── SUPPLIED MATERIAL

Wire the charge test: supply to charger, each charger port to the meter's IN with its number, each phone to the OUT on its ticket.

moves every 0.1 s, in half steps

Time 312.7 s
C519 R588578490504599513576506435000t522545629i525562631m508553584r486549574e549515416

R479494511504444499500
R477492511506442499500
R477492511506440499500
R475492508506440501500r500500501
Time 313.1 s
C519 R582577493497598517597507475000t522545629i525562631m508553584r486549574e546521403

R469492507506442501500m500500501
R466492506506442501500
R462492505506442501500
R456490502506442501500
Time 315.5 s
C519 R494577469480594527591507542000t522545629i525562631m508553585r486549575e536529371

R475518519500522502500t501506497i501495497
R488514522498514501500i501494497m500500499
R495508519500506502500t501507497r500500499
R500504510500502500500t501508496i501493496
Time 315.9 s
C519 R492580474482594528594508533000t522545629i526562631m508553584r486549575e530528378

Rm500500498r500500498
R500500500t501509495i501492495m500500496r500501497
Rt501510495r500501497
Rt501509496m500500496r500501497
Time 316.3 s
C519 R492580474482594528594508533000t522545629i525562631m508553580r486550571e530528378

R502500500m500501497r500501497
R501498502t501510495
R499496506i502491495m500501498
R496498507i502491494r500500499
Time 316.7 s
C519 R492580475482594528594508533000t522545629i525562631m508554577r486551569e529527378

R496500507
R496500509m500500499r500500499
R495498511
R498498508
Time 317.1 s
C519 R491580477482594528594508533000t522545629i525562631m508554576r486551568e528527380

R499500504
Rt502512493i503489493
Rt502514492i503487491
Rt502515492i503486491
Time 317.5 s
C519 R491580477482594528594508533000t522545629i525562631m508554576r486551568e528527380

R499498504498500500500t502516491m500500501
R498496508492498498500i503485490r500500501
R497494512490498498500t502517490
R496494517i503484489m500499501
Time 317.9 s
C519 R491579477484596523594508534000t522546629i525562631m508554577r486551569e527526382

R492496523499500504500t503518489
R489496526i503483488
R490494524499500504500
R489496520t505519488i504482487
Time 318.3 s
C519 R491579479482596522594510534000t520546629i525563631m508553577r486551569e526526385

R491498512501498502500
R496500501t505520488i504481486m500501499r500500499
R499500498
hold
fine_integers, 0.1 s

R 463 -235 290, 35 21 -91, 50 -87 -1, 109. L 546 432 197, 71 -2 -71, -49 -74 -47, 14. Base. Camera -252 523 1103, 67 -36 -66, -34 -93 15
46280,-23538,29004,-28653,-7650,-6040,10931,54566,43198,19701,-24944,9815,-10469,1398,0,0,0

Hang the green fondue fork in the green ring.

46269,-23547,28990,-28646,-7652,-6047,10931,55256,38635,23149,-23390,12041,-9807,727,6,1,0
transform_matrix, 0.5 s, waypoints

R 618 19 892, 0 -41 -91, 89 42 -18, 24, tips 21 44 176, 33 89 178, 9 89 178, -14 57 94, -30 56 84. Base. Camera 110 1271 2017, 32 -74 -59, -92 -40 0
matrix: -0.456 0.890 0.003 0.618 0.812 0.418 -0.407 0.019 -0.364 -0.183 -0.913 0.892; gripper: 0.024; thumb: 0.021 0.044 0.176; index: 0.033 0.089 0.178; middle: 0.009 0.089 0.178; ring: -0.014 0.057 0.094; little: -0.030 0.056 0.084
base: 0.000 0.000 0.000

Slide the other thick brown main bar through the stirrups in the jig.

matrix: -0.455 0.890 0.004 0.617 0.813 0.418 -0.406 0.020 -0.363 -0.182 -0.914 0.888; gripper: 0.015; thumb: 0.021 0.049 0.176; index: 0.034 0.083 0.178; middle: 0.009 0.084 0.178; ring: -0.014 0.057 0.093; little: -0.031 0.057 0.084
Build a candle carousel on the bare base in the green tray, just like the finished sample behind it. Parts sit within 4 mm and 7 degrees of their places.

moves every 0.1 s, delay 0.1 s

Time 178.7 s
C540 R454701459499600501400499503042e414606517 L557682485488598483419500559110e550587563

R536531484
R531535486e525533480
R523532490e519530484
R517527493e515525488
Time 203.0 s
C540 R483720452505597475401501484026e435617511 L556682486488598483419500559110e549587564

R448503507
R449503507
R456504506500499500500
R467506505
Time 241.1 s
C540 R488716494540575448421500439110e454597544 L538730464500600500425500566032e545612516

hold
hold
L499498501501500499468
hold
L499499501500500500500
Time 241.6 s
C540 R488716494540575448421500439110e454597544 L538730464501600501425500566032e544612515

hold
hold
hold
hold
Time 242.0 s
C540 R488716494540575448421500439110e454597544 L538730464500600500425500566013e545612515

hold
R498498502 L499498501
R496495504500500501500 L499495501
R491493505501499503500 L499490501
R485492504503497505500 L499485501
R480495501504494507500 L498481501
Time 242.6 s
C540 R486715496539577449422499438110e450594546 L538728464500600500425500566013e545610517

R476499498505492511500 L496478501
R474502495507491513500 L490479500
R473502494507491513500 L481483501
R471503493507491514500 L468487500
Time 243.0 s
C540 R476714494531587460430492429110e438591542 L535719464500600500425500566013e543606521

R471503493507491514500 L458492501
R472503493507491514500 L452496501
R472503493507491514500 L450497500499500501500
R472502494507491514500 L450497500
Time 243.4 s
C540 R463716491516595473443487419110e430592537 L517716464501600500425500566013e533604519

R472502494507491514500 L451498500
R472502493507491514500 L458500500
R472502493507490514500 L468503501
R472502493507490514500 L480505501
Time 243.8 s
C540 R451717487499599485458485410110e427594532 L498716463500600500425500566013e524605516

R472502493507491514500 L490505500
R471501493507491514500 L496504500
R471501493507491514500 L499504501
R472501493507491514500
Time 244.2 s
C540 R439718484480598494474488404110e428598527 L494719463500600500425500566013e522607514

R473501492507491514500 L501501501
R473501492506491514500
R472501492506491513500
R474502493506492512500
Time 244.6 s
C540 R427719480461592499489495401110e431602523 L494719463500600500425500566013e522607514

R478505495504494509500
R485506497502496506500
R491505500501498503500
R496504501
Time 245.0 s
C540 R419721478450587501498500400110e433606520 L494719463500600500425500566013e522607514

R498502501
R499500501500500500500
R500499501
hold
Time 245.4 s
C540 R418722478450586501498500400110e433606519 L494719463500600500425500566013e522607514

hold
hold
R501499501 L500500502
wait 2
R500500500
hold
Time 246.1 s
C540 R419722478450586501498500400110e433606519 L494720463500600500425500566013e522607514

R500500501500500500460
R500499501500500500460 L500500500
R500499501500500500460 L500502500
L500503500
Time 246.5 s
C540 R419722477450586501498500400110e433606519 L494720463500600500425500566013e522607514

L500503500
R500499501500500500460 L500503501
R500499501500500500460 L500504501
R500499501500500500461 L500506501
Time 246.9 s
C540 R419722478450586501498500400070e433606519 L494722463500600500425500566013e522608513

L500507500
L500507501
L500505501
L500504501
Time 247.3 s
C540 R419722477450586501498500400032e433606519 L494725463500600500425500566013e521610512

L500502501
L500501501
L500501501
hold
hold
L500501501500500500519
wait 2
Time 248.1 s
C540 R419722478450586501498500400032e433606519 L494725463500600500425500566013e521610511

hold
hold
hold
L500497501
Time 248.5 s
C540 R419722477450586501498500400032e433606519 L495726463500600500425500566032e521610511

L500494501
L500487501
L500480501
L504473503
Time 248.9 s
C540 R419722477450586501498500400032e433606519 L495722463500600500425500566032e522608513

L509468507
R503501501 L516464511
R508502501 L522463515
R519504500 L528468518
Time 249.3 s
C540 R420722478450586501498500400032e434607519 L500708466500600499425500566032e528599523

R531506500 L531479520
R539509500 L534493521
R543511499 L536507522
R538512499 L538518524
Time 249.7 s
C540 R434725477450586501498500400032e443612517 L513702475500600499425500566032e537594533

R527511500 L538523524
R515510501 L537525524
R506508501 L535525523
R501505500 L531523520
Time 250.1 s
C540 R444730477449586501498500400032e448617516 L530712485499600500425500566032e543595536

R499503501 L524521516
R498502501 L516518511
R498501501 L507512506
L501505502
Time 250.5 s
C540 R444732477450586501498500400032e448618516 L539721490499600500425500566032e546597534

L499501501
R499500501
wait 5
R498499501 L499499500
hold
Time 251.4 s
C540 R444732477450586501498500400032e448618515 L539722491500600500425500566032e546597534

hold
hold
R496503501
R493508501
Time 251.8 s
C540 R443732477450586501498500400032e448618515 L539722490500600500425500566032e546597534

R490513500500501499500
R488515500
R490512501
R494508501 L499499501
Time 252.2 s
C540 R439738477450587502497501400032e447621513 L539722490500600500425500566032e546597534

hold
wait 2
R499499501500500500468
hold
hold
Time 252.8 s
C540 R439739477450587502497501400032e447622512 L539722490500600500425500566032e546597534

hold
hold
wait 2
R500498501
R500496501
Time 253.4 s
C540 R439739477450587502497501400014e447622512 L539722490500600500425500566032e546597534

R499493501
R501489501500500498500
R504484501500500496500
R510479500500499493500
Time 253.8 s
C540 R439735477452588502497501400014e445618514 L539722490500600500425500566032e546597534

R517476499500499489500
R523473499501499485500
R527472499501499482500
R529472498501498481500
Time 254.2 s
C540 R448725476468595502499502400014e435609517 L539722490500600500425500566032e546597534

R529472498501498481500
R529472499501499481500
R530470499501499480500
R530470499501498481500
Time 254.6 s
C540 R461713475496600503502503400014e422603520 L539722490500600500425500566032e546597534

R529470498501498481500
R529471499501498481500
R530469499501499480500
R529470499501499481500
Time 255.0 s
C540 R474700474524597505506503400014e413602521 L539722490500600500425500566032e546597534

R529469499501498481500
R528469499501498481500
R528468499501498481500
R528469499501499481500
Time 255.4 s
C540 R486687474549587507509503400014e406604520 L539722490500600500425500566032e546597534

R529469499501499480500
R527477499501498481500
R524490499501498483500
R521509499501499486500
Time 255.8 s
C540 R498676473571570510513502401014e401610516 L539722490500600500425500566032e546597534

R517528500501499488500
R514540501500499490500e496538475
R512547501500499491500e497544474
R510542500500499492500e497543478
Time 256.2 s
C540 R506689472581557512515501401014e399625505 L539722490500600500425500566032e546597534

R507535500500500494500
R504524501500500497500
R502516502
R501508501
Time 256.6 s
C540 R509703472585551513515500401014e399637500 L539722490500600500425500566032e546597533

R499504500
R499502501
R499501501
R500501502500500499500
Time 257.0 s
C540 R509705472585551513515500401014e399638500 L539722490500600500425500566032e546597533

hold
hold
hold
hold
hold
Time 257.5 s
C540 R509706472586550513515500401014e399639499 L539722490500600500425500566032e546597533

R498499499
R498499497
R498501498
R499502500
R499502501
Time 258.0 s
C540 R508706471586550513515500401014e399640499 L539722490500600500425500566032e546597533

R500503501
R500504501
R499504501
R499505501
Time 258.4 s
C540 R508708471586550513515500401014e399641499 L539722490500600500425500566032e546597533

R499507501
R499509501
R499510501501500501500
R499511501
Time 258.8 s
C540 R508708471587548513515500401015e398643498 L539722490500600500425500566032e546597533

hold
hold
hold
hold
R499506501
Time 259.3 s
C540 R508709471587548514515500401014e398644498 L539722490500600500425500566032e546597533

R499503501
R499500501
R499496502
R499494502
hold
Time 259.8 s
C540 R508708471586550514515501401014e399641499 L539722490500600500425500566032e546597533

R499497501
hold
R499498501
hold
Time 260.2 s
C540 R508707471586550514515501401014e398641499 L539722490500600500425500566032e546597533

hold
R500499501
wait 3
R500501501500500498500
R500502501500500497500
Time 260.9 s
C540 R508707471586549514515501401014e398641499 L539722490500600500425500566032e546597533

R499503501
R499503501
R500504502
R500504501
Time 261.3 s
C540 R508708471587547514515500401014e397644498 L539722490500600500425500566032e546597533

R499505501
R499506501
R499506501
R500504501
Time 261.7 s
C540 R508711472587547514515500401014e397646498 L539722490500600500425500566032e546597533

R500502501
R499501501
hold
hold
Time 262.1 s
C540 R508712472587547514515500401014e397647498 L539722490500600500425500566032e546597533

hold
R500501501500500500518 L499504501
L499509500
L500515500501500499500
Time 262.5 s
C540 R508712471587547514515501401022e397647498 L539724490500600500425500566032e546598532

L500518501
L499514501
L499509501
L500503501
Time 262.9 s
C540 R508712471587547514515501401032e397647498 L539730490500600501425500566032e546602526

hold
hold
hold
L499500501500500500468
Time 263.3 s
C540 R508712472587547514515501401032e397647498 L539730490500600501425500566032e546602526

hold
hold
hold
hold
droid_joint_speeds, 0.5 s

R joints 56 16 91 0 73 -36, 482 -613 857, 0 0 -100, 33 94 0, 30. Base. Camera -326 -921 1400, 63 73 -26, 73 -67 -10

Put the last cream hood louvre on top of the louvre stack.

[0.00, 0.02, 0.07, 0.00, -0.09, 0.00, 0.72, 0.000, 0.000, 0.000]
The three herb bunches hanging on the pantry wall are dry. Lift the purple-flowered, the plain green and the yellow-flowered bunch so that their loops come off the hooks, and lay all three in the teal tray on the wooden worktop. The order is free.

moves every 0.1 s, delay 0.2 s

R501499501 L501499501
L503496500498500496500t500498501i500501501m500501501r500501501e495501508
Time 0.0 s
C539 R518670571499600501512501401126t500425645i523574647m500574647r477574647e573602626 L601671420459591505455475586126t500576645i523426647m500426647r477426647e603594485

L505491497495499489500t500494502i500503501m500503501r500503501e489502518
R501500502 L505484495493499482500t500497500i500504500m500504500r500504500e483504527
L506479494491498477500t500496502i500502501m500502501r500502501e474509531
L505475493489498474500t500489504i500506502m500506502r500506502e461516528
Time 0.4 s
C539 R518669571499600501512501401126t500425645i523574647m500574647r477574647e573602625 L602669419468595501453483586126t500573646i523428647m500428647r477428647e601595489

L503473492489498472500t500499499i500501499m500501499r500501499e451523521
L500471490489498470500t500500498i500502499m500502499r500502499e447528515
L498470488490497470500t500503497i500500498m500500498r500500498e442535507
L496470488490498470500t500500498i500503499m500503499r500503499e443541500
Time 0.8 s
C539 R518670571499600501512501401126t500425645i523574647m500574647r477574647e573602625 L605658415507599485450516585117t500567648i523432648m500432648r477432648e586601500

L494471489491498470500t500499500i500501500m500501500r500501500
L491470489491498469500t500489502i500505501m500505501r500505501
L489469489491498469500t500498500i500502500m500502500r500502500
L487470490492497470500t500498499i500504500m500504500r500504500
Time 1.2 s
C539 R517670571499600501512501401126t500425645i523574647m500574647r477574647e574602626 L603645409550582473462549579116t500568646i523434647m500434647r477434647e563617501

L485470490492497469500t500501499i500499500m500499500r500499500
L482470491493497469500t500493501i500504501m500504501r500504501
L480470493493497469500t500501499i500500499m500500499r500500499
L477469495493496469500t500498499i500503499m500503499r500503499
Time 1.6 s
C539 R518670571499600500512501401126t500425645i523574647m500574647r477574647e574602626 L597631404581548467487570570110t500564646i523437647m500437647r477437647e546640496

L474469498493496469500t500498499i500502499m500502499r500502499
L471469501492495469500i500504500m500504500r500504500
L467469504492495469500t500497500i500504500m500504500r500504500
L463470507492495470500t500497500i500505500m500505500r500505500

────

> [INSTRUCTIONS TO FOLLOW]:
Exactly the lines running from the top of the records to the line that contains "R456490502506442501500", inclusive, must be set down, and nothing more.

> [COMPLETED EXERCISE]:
Wire the charge test: supply to charger, each charger port to the meter's IN with its number, each phone to the OUT on its ticket.

moves every 0.1 s, in half steps

Time 312.7 s
C519 R588578490504599513576506435000t522545629i525562631m508553584r486549574e549515416

R479494511504444499500
R477492511506442499500
R477492511506440499500
R475492508506440501500r500500501
Time 313.1 s
C519 R582577493497598517597507475000t522545629i525562631m508553584r486549574e546521403

R469492507506442501500m500500501
R466492506506442501500
R462492505506442501500
R456490502506442501500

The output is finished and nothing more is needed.